На той стороне реки сверкали огни завода. Под ногами шуршала мокрая от росы трава. Голуб почувствовал, что ноги у него гудят от усталости, присел на траву. Далеко-далеко внизу коротко ревнул буксирный пароходик, что-то всплескивало в реке. По-утреннему свежий и крепкий, как газированная вода, воздух наполнял грудь бодростью. Иван Гаврилович с презрением посмотрел на окурок папиросы — отравлять себя такой дрянью! — и отшвырнул его. Потом встал, подошел к воде, потрогал ее руками — теплая, удивительно теплая для сентября! Постоял минутку и решительно стал раздеваться.
Иван Гаврилович внимательно осмотрел себя в сером свете утра: ничего, он еще крепок для своих пятидесяти двух лет. Напряг мышцы рук — есть сила!

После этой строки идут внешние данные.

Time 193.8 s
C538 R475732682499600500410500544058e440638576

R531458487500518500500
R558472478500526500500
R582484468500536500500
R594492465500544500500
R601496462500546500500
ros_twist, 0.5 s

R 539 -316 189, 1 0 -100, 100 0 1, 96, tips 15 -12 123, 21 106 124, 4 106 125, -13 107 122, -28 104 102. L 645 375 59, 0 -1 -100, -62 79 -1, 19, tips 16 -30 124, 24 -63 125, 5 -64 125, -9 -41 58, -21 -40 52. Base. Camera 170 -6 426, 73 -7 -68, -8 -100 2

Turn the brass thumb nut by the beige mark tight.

Еще работать и работать!.. Ничего, если приходится начинать на голом месте, — для этого он и исследователь!
Иван Гаврилович ступил несколько шагов по плотному песчаному дну, оттолкнулся и, стараясь не бултыхая выбрасывать руки, поплыл саженками поперек течения…
Когда Якина спрашивали, где он теперь работает, он отвечал коротко: “В зверинце”.
Высоковольтная лаборатория в самом деле была похожа на зверинец — кругом клетки, только вместо хищников в них были заключены молнии. Молнии прятались в красивых медных шарах разрядников, в высоковольтных конденсаторах. Молнии сдержанно гудели в трансформаторах, невидимо собирались на фигурных гирляндах фарфоровых изоляторов, в проводах и только ждали, чтобы разрядиться на что-нибудь или кого-нибудь.
Сейчас Якин занимался изучением электрического пробоя пластинок нейтрида. Что ж, теперь почти весь институт исследует нейтрид…
Яков с усилием поставил на металлический цилиндр тонкую черную пластину. “Вот черт — килограммов двадцать, наверное, не меньше”. Установил на пластинки нейтрида медную гирьку верхнего электрода, соединил провода и вышел из клетки. Лязгнула железная дверь, загорелась над нею красная неоновая лампочка.
Яков стал медленно поворачивать ручку трансформатора. Стрелка киловольтметра неторопливо поползла по шкале: 10 киловольт, 15… 25… За серой защитной сеткой от гиреобразного электрода с еле слышным шипением стало расходиться оранжевое сияние — светился ионизированный высоким напряжением воздух. 40 киловольт, 50… 70… Черную пластину нейтрида окутали желтые и голубые нити: они тянулись, загибаясь за края пластинки, к никелированному цилиндру, дрожали, извивались и шипели, как живые. В воздухе распространился резкий запах озона.